WIRB-Copernicus Group (WCG), the world's largest provider of regulatory and ethical review services for human research and a leading provider of software solutions designed to accelerate clinical trials safely, announced that it will encourage members of its Global Research Network (GRN) to accept the Accelerated Clinical Trial Agreement (ACTA) as their default agreement for industry-sponsored, multi-center clinical trials.
Development of the ACTA was initiated in 2012 by the National Center for Advancing Translational Sciences (NCATS) through its Clinical and Translational Science Awards (CTSA) programme in collaboration with representatives from several pharmaceutical companies and took about two years to complete. NCATS is part of the National Institutes of Health. In 2014, the University Industry Demonstration Project (UIDP) joined the effort.
“All of WCG’s solutions help our clients to reduce the time, cost and risks associated with bringing new therapies to market,” said Donald A. Deieso, Ph.D., chairman and CEO of WCG. “The clinical trial process is plagued with administrative inefficiencies and unnecessary delays. We are proud to promote the hard work of the CTSAs and the UIDP, and to encourage our clients to adopt the ACTA.”
To date, approximately 225 institutions have agreed to the terms of the ACTA. WCG aims to increase that number significantly by promoting ACTA to the 1,200 institutions that belong to its GRN, which is a group comprised of research-intensive hospitals and universities, including one-third of all US academic medical centres, 27 of which are CTSA institutions and have agreed to accept the ACTA without revision.
“Data from a 2010 CTSA Contracts Processing Study showed that an average contract negotiation time of 55 days could be reduced to 22 days if a ‘master agreement’ was used,” said Petra Kaufmann, M.D., M.Sc., director of the NCATS Division of Clinical Innovation. “That information prompted us to challenge CTSA awardees to develop an efficient contract that, if adopted, could help reduce delays in trial start-up.

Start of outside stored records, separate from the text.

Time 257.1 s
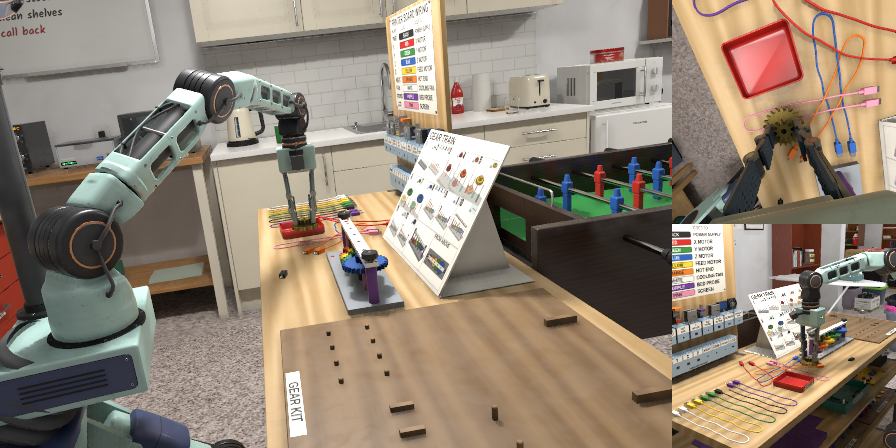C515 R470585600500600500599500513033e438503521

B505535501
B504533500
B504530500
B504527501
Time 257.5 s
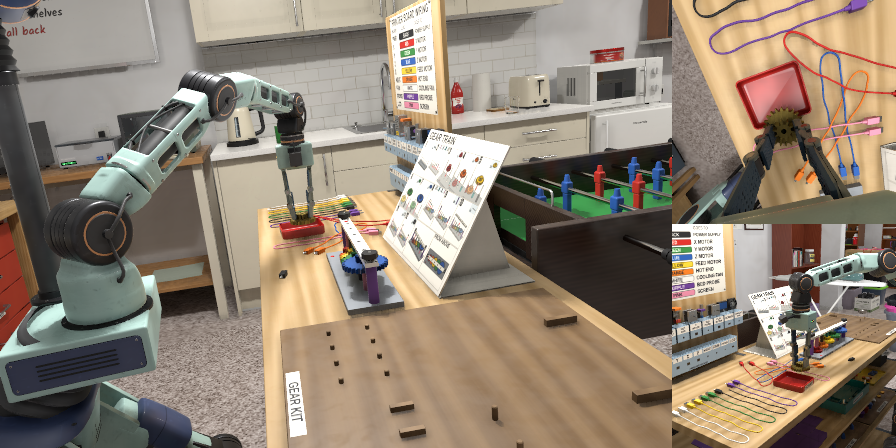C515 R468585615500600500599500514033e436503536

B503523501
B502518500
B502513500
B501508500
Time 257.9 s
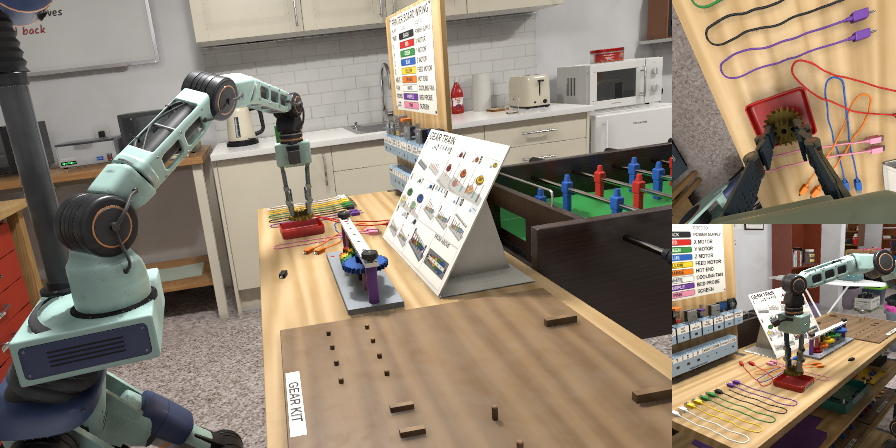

We are pleased that WCG has recognized the potential of the ACTA, and delighted to have their support in disseminating its use.”
The ACTA was developed to facilitate negotiations between institutional research sites and industry sponsors by creating a straightforward and unambiguous document which clearly sets forth the regulatory and contractual obligations of both parties, and presents language which – while perhaps not ideal for either party – is acceptable to both. Adoption and use of the ACTA would expedite the contract process and reduce the time it takes to start up clinical trials.
“Our institutional and sponsor clients frequently cite the contract negotiation process as a source of frustration and delay, and as a barrier to clinical trial activation,” said Stuart Horowitz, Ph.D., M.B.A., WCG’s president of institutions and institutional services. “We applaud the CTSA institutions’ effort to address this significant problem.”
The Accelerated Clinical Trial Agreement (ACTA) is a standardized clinical trial agreement – a single agreement to be used by each participating institution and sponsor – to reduce contract negotiations for industry-sponsored, multi-site studies, specifically for phase 2b and phase 3 clinical trials. The ACTA was developed with support from the National Institutes of Health through the National Center for Advancing Translational Sciences’ Clinical and Translational Science Awards (CTSA) programme, grant #5U54TR000123. The CTSA Master Contracts Working Group is comprised of legal experts from about 25 CTSA institutions, in collaboration with industry representatives and the University Industry Demonstration Partnership.